Hi everyone,
I got this well known error when using DESeq2:
Error in checkFullRank(modelMatrix):
the model matrix is not full rank, so the model cannot be fit as specified. One or more variables or interaction terms in the design formula are linear combinations of the others and must be removed.
This is my colData:
SampleID Phenotype Batch Condition
Sample01 LLF LLFbatch1 A
Sample02 LLF LLFbatch1 A
Sample03 LLF LLFbatch1 A
Sample04 LLF LLFbatch1 B
Sample05 LLF LLFbatch1 B
Sample06 LLF LLFbatch1 B
Sample07 LLF LLFbatch2 A
Sample08 LLF LLFbatch2 A
Sample09 LLF LLFbatch2 A
Sample10 LLF LLFbatch2 B
Sample11 LLF LLFbatch2 B
Sample12 LLF LLFbatch2 B
Sample13 WT WTbatch1 A
Sample14 WT WTbatch1 A
Sample15 WT WTbatch1 A
Sample16 WT WTbatch1 B
Sample17 WT WTbatch1 B
Sample18 WT WTbatch1 B
Sample19 WT WTbatch2 A
Sample20 WT WTbatch2 A
Sample21 WT WTbatch2 A
Sample22 WT WTbatch2 B
Sample23 WT WTbatch2 B
Sample24 WT WTbatch2 B
I was asked to explore DEGs for Condition B vs. A.
I already analyzed the phenotypes seperately, for example "B vs. A" in WT by taking into account the batch effect (~ Batch + Condition). I also tried ~Phenotype+Condition, which works, but lacks the batch information.
Now I want to consider all sources of variation, which are phenotype and the two batches for each phenotype. There are always three biological replicates for each combination of them, e.g. three times Condition 'A' for phenotype 'LLF' with batch 'LLFbatch1' (Sample 1-3).
This is my design formula:
design= ~ Phenotype + Batch + Condition
I have read the section “Model matrix not full rank” in the DESeq2 vignette and I think this might be an example of "Group-specific condition effects, individuals nested within groups". Even though I understand this example, I still don't understand why my design also produces this error. A solution was given by introducing an additional "ind.n" column.
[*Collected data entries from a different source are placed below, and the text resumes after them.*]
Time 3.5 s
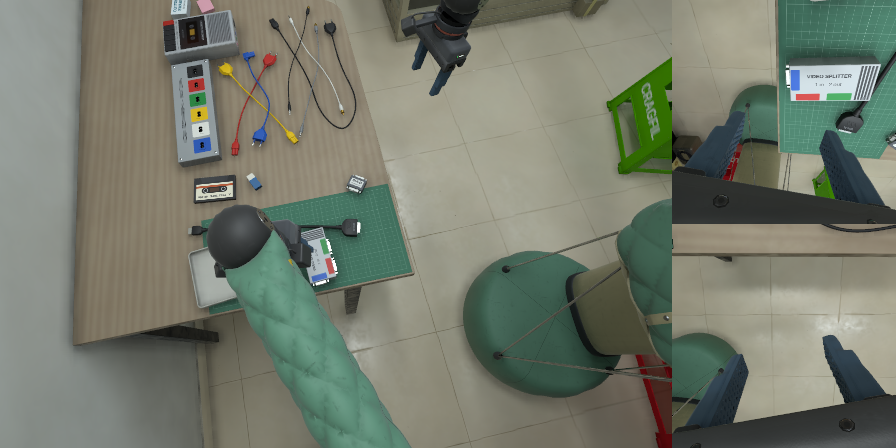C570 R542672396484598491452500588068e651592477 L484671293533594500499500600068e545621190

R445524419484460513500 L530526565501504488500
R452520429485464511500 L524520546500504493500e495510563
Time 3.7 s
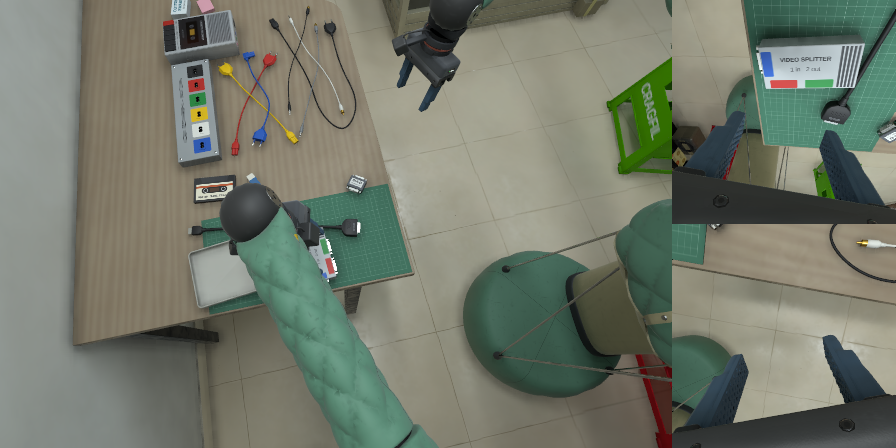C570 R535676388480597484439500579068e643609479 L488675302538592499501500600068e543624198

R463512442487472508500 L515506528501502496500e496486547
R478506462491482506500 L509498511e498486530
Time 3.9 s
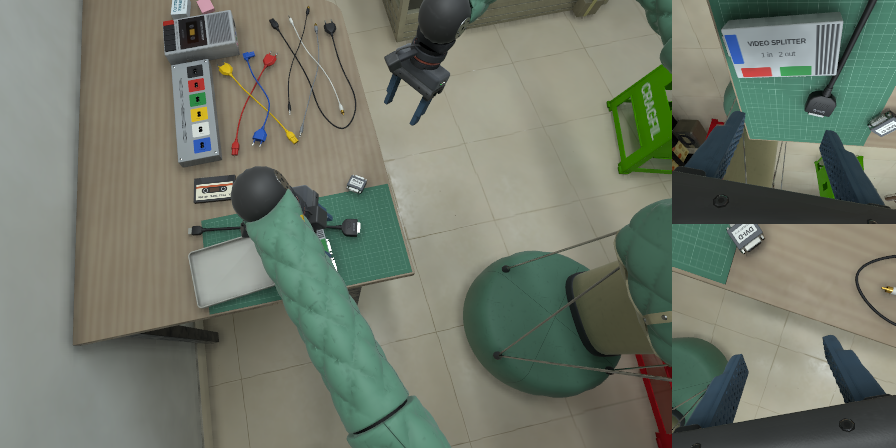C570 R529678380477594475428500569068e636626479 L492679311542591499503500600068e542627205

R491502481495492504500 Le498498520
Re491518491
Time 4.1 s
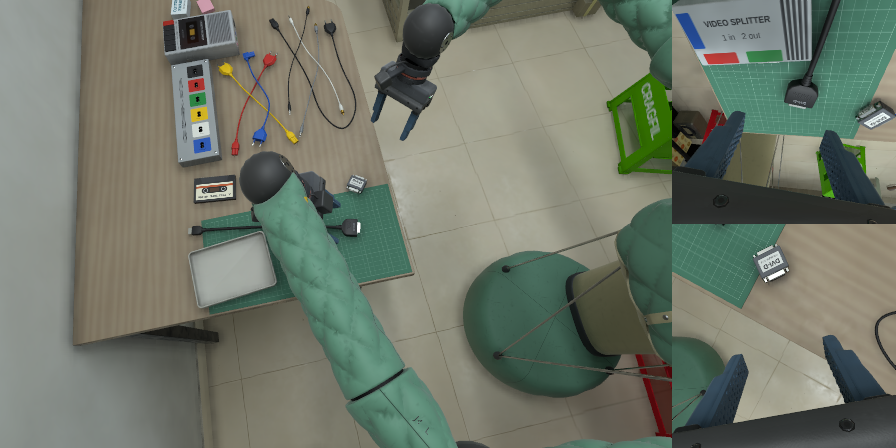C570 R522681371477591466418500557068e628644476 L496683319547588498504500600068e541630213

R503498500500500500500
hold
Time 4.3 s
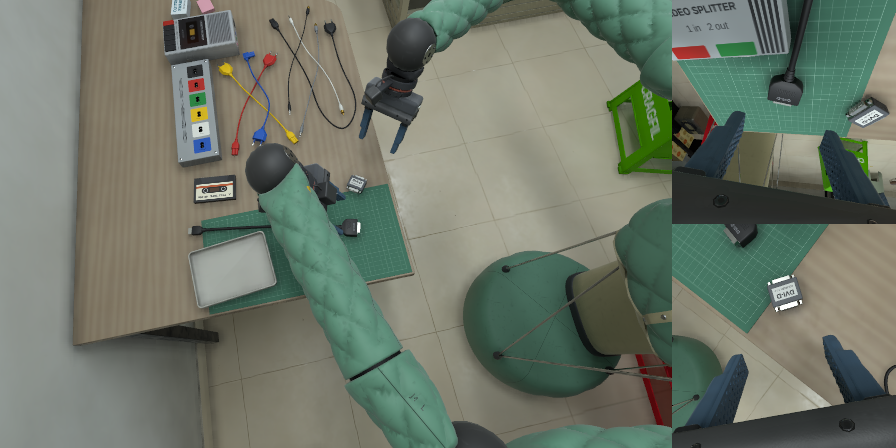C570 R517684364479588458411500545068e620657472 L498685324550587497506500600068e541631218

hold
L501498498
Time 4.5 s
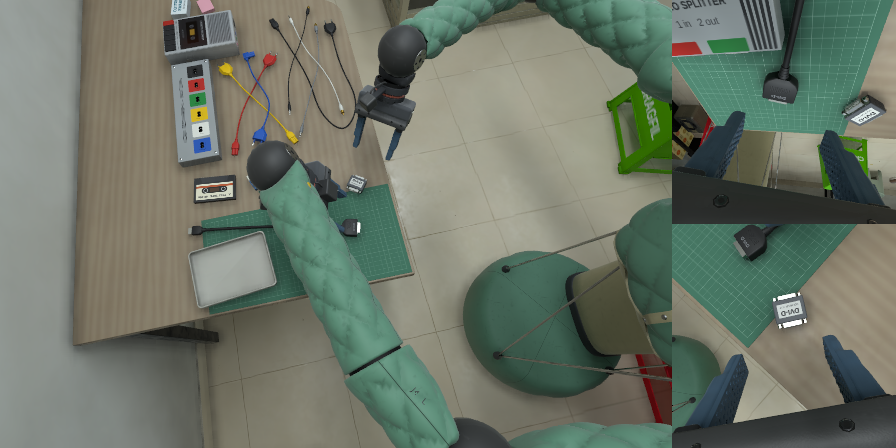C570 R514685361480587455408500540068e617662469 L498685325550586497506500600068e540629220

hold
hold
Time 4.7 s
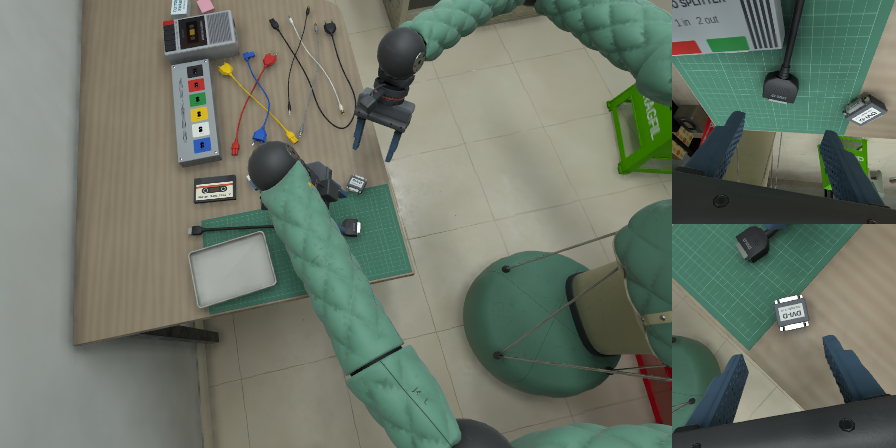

However, I am not sure how to apply this to my situation.
What can I do? Can anyone help please?
Were the samples actually sequenced/generated in (a) two total batches (batch1 and batch2), or (b) four total batches (two per phenotype: LLFbatch1, LLFbatch2, WTbatch1, WTbatch2)? If it was (a), you should reformulate the batch column to be batch1 and batch2 (i.e., remove the phenotype prefix) and then the model will be full rank. If (b), then the model matrix isn't full rank because of perfect collinearity: batch is nested within phenotype.